Ma meilleure amie reste figée sur l'image de son ex, et je les laisse se débrouiller avec ça.

‒ Merci, murmure Laurène.

Je l'ignore. Je ne voulais pas qu'elle voit que j'ai retenu Christian pour ne pas la laisser là. Pourtant elle m'a vue ou entendue puisque j'ai crié comme une furie. Je ne voulais pas qu'elle soit témoin de mon acte de solidarité amical, parce qu'elle m'a rejetée juste avant. Qui aurait la conscience tranquille de laisser une passagère déambuler malgré elle dans une ville qu'elle ne connaît pas ?

‒ Démarrage dans 3, 2, 1, déclare Christian, agacé.

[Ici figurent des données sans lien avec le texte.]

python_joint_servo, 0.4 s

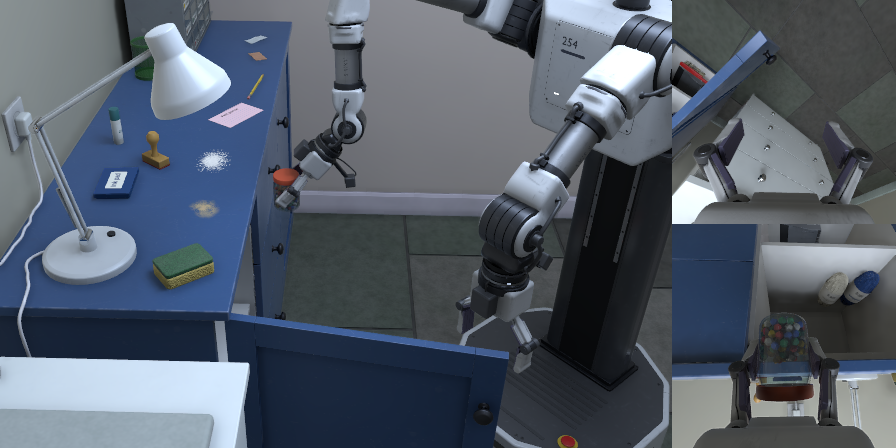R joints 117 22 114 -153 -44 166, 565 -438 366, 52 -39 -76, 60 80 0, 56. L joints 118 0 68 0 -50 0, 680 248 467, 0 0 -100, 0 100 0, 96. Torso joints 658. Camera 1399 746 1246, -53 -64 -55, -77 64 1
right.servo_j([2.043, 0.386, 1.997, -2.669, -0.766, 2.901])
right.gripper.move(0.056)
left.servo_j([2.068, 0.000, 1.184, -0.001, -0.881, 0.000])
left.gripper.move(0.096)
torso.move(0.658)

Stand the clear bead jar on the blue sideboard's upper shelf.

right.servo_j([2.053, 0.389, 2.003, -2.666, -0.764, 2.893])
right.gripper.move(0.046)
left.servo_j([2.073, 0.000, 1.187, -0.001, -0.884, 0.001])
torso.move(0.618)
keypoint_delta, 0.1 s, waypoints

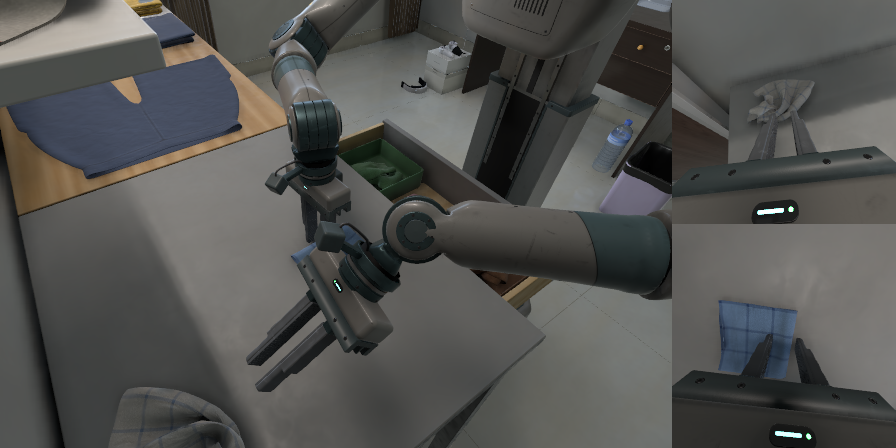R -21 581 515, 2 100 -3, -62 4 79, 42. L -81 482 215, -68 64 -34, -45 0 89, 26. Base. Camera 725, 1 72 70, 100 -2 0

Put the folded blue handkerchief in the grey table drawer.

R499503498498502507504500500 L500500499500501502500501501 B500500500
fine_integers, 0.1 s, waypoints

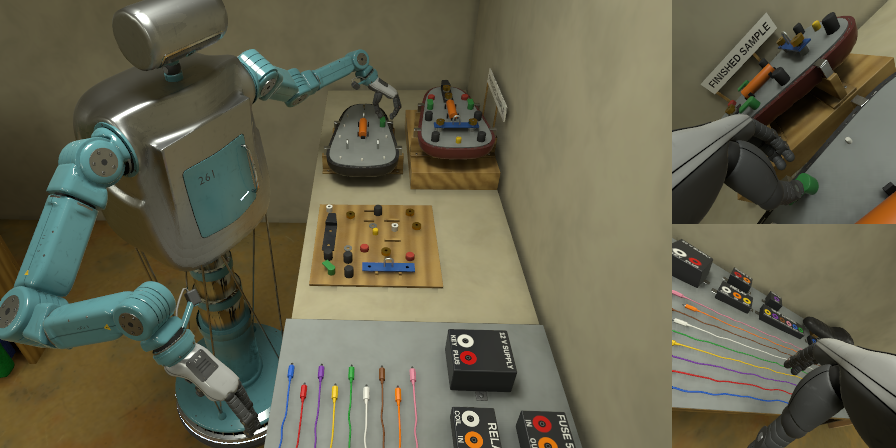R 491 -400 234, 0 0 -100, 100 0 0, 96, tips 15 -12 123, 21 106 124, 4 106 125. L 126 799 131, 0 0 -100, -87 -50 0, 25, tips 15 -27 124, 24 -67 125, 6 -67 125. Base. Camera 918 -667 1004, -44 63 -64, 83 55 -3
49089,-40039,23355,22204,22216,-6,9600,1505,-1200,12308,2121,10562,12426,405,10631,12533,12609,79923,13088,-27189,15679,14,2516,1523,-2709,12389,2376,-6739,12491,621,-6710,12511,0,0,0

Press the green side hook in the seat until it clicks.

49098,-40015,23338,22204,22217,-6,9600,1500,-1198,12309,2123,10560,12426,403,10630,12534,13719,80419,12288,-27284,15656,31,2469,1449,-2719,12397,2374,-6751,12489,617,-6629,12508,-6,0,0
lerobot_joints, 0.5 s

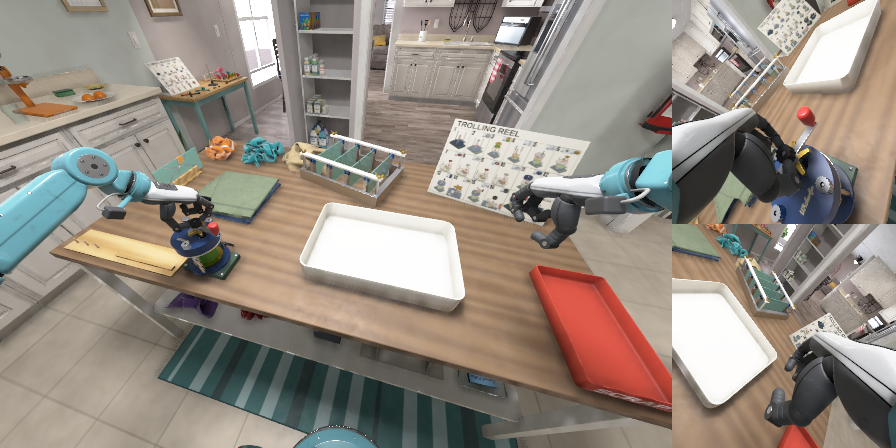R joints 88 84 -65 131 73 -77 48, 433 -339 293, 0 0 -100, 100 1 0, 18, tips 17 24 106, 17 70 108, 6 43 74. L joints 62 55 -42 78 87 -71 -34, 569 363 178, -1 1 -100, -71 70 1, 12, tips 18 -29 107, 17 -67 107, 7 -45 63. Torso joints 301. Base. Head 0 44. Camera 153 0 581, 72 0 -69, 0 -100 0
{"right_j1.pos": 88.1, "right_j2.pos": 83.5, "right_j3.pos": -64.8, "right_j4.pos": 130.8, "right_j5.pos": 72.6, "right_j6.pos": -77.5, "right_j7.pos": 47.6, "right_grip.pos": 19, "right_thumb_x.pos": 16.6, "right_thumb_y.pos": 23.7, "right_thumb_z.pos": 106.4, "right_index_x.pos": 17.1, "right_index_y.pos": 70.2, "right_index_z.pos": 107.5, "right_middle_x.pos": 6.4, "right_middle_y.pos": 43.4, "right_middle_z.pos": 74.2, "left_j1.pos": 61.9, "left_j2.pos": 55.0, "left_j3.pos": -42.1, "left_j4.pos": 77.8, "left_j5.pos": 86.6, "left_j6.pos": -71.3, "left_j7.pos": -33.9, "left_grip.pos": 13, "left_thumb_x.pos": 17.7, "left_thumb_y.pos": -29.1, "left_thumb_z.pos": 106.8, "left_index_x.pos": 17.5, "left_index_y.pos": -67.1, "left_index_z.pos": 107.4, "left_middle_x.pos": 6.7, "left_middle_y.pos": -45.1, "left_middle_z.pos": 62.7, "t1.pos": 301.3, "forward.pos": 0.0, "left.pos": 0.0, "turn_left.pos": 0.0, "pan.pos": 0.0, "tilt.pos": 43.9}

Mais je m'en fiche. Laurène est là, et c'est ce que je voulais. Je jette tout de même un œil en direction de Garance et le fleuriste pour voir s'il n'y a pas de meurtre : je n'ai aucune envie d'être témoin de ça. Notre chauffeur supplie ma meilleure amie de regagner sa place pour que l'on puisse enfin démarrer. Celle-ci n'y prête aucune attention, trop plongée dans le regard de son fleuriste, dans ses souvenirs, des parfums d'un temps révolu.

Quand est-ce que toute cette histoire va me retomber dessus ? Laissez-moi juste souffler cinq minutes. Les deux fantômes du passé restent muets : leurs lèvres restent immobiles. Je ne suis pas trop mal non plus question enquête... même si je n'arrive pas à la cheville de notre grande Garance.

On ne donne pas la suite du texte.